The findings were unveiled in a recent study published in Nature Neuroscience, which sought to investigate whether molecular mechanisms could explain individual differences in ASD. 

“Like many neuropsychiatric diagnoses, individuals with autism spectrum disorder experience many different types of difficulties with social interaction, communication and repetitive behaviors. Scientists believe there are probably many different types of autism spectrum disorder that might require different treatments, but there is no consensus on how to define them,” said co-senior author Conor Liston, PhD, MD, an associate professor of psychiatry and of neuroscience in the Feil Family Brain and Mind Research Institute at Weill Cornell Medicine, in the press release. “Our work highlights a new approach to discovering subtypes of autism that might one day lead to new approaches for diagnosis and treatment.” 

To investigate ASD subtypes, the researchers built on previous work by Liston and colleagues that used ML to identify four biologically distinct subtypes of depression, subgroups that later research revealed respond differently to various therapies. 

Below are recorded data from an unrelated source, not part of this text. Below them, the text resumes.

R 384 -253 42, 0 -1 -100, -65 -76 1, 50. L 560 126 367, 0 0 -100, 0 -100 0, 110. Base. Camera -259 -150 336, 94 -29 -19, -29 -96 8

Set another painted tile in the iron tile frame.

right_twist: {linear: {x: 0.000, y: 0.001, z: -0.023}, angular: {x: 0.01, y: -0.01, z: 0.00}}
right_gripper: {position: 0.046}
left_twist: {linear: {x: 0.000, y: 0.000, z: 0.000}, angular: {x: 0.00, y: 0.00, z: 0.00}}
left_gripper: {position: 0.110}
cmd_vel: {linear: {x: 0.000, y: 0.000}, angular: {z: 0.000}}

Using this approach, the research team sought to explore whether similar subgroups exist for patients with ASD and whether different gene pathways are responsible for variations among these subgroups. 

To do this, the researchers integrated neuroimaging data with gene expression data and proteomics, which allowed the team to better understand how risk variants interact in the autism subgroups, as ASD is a highly heritable condition that is associated with hundreds of different genes. 

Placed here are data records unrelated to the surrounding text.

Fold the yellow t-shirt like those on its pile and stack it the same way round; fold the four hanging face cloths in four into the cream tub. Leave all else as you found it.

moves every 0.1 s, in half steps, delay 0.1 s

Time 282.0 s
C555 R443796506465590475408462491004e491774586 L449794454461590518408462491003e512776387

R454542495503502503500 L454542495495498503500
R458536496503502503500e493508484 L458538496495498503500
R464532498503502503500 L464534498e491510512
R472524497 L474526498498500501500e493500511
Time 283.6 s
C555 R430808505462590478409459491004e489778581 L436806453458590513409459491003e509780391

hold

“One of the barriers to developing therapies for autism is that the diagnostic criteria are broad, and thus apply to a large and phenotypically diverse group of people with different underlying biological mechanisms,” explained lead author Amanda Buch, PhD, a postdoctoral associate of neuroscience in psychiatry at Weill Cornell Medicine. “To personalize therapies for individuals with autism, it will be important to understand and target this biological diversity. It is hard to identify the optimal therapy when everyone is treated as being the same, when they are each unique.” 

The researchers analyzed neuroimaging data from 299 people with autism and 907 neurotypical people. From this, they found that certain patterns of brain connections were linked with behavioral traits in people with ASD, such as verbal ability, social affect, and repetitive or stereotypic behaviors.  

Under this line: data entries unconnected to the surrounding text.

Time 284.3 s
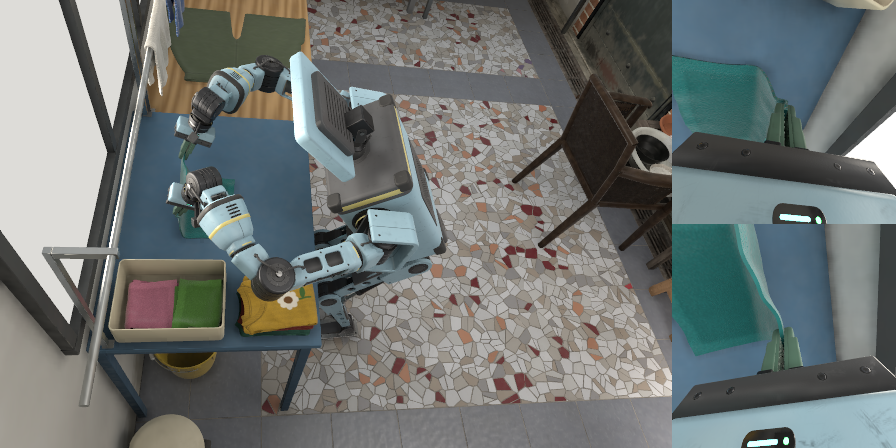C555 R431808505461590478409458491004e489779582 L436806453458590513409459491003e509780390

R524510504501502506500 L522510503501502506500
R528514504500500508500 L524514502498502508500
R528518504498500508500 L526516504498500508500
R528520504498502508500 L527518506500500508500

These patterns helped identify four autism subgroups, which were also found upon analysis of a separate dataset. 

Two of the groups had above-average verbal intelligence. Of these, one group demonstrated severe deficits in social communication but less repetitive behaviors, while the other demonstrated more repetitive behaviors and less social impairment.  

The subgroup with more social impairment had hyperactive connections between the parts of the brain that process visual information and help identify the most salient incoming information. Conversely, these connections were weaker in the subgroup with more repetitive behaviors. 

The other two groups had both severe social impairments and repetitive behaviors, but individuals in these subgroups also had verbal abilities at opposite ends of the spectrum.  

Despite some similar behaviors and traits, the researchers found distinct brain connection patterns within these subgroups. 

Moving forward, the research team will build on these findings and study the four subgroups and potential subgroup-targeted treatments in mice. The researchers are also collaborating with other teams that have access to large human datasets to further validate and refine the ML approach leveraged in this study.